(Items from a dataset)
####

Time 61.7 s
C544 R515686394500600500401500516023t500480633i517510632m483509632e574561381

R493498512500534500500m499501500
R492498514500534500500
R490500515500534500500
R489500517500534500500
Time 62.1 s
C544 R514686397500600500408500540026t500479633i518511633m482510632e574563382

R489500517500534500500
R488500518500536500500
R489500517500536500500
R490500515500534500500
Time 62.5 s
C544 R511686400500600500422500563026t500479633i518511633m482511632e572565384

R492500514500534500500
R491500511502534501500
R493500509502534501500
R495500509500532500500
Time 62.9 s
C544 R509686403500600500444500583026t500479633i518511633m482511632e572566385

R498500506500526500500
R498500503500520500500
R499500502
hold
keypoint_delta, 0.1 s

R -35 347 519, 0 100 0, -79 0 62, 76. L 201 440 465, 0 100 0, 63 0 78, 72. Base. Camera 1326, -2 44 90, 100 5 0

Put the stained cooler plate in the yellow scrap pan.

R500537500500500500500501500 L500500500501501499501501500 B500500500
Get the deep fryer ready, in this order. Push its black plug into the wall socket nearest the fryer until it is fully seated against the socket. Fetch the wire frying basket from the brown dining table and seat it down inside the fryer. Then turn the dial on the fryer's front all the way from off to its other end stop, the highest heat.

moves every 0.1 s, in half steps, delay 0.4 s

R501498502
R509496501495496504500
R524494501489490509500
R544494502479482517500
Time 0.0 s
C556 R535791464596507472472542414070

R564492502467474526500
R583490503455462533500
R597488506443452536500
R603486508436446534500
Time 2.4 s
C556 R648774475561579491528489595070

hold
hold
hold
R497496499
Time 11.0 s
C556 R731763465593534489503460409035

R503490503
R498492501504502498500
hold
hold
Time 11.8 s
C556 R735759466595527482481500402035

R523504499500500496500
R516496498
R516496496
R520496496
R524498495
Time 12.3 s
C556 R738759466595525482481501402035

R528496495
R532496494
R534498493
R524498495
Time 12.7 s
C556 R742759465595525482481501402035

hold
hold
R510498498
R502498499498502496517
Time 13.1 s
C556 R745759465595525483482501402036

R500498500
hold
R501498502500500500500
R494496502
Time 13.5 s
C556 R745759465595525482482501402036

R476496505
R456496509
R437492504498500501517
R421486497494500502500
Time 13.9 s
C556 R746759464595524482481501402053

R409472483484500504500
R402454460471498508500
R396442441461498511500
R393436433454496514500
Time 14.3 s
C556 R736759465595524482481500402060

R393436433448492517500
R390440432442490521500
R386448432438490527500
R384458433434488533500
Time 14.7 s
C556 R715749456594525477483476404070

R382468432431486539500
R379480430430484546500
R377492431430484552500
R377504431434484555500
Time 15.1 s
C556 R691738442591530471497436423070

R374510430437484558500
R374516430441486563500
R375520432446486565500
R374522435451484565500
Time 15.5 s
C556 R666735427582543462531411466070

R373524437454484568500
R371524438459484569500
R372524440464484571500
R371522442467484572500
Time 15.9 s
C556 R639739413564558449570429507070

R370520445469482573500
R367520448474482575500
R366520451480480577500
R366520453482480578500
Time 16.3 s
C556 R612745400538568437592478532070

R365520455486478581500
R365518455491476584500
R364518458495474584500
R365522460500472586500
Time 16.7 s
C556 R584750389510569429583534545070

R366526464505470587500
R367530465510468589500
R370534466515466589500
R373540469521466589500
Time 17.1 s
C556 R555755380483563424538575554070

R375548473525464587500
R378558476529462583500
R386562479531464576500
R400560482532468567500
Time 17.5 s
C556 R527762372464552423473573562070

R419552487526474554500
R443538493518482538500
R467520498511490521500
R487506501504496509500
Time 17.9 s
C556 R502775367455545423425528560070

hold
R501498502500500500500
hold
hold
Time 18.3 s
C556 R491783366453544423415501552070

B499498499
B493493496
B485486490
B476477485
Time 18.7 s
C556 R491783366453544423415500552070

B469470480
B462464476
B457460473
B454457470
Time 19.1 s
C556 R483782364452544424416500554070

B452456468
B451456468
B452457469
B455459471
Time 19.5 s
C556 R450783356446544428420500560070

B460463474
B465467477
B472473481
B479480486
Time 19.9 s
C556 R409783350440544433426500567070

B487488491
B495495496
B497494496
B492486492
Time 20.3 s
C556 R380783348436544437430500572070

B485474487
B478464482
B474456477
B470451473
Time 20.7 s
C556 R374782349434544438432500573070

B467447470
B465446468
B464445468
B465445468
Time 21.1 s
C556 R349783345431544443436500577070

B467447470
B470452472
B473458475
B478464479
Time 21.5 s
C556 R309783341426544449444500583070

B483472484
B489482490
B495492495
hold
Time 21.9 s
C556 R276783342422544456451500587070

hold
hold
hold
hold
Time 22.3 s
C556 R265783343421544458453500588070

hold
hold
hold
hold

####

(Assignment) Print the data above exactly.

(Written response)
Time 61.7 s
C544 R515686394500600500401500516023t500480633i517510632m483509632e574561381

R493498512500534500500m499501500
R492498514500534500500
R490500515500534500500
R489500517500534500500
Time 62.1 s
C544 R514686397500600500408500540026t500479633i518511633m482510632e574563382

R489500517500534500500
R488500518500536500500
R489500517500536500500
R490500515500534500500
Time 62.5 s
C544 R511686400500600500422500563026t500479633i518511633m482511632e572565384

R492500514500534500500
R491500511502534501500
R493500509502534501500
R495500509500532500500
Time 62.9 s
C544 R509686403500600500444500583026t500479633i518511633m482511632e572566385

R498500506500526500500
R498500503500520500500
R499500502
hold
keypoint_delta, 0.1 s

R -35 347 519, 0 100 0, -79 0 62, 76. L 201 440 465, 0 100 0, 63 0 78, 72. Base. Camera 1326, -2 44 90, 100 5 0

Put the stained cooler plate in the yellow scrap pan.

R500537500500500500500501500 L500500500501501499501501500 B500500500
Get the deep fryer ready, in this order. Push its black plug into the wall socket nearest the fryer until it is fully seated against the socket. Fetch the wire frying basket from the brown dining table and seat it down inside the fryer. Then turn the dial on the fryer's front all the way from off to its other end stop, the highest heat.

moves every 0.1 s, in half steps, delay 0.4 s

R501498502
R509496501495496504500
R524494501489490509500
R544494502479482517500
Time 0.0 s
C556 R535791464596507472472542414070

R564492502467474526500
R583490503455462533500
R597488506443452536500
R603486508436446534500
Time 2.4 s
C556 R648774475561579491528489595070

hold
hold
hold
R497496499
Time 11.0 s
C556 R731763465593534489503460409035

R503490503
R498492501504502498500
hold
hold
Time 11.8 s
C556 R735759466595527482481500402035

R523504499500500496500
R516496498
R516496496
R520496496
R524498495
Time 12.3 s
C556 R738759466595525482481501402035

R528496495
R532496494
R534498493
R524498495
Time 12.7 s
C556 R742759465595525482481501402035

hold
hold
R510498498
R502498499498502496517
Time 13.1 s
C556 R745759465595525483482501402036

R500498500
hold
R501498502500500500500
R494496502
Time 13.5 s
C556 R745759465595525482482501402036

R476496505
R456496509
R437492504498500501517
R421486497494500502500
Time 13.9 s
C556 R746759464595524482481501402053

R409472483484500504500
R402454460471498508500
R396442441461498511500
R393436433454496514500
Time 14.3 s
C556 R736759465595524482481500402060

R393436433448492517500
R390440432442490521500
R386448432438490527500
R384458433434488533500
Time 14.7 s
C556 R715749456594525477483476404070

R382468432431486539500
R379480430430484546500
R377492431430484552500
R377504431434484555500
Time 15.1 s
C556 R691738442591530471497436423070

R374510430437484558500
R374516430441486563500
R375520432446486565500
R374522435451484565500
Time 15.5 s
C556 R666735427582543462531411466070

R373524437454484568500
R371524438459484569500
R372524440464484571500
R371522442467484572500
Time 15.9 s
C556 R639739413564558449570429507070

R370520445469482573500
R367520448474482575500
R366520451480480577500
R366520453482480578500
Time 16.3 s
C556 R612745400538568437592478532070

R365520455486478581500
R365518455491476584500
R364518458495474584500
R365522460500472586500
Time 16.7 s
C556 R584750389510569429583534545070

R366526464505470587500
R367530465510468589500
R370534466515466589500
R373540469521466589500
Time 17.1 s
C556 R555755380483563424538575554070

R375548473525464587500
R378558476529462583500
R386562479531464576500
R400560482532468567500
Time 17.5 s
C556 R527762372464552423473573562070

R419552487526474554500
R443538493518482538500
R467520498511490521500
R487506501504496509500
Time 17.9 s
C556 R502775367455545423425528560070

hold
R501498502500500500500
hold
hold
Time 18.3 s
C556 R491783366453544423415501552070

B499498499
B493493496
B485486490
B476477485
Time 18.7 s
C556 R491783366453544423415500552070

B469470480
B462464476
B457460473
B454457470
Time 19.1 s
C556 R483782364452544424416500554070

B452456468
B451456468
B452457469
B455459471
Time 19.5 s
C556 R450783356446544428420500560070

B460463474
B465467477
B472473481
B479480486
Time 19.9 s
C556 R409783350440544433426500567070

B487488491
B495495496
B497494496
B492486492
Time 20.3 s
C556 R380783348436544437430500572070

B485474487
B478464482
B474456477
B470451473
Time 20.7 s
C556 R374782349434544438432500573070

B467447470
B465446468
B464445468
B465445468
Time 21.1 s
C556 R349783345431544443436500577070

B467447470
B470452472
B473458475
B478464479
Time 21.5 s
C556 R309783341426544449444500583070

B483472484
B489482490
B495492495
hold
Time 21.9 s
C556 R276783342422544456451500587070

hold
hold
hold
hold
Time 22.3 s
C556 R265783343421544458453500588070

hold
hold
hold
hold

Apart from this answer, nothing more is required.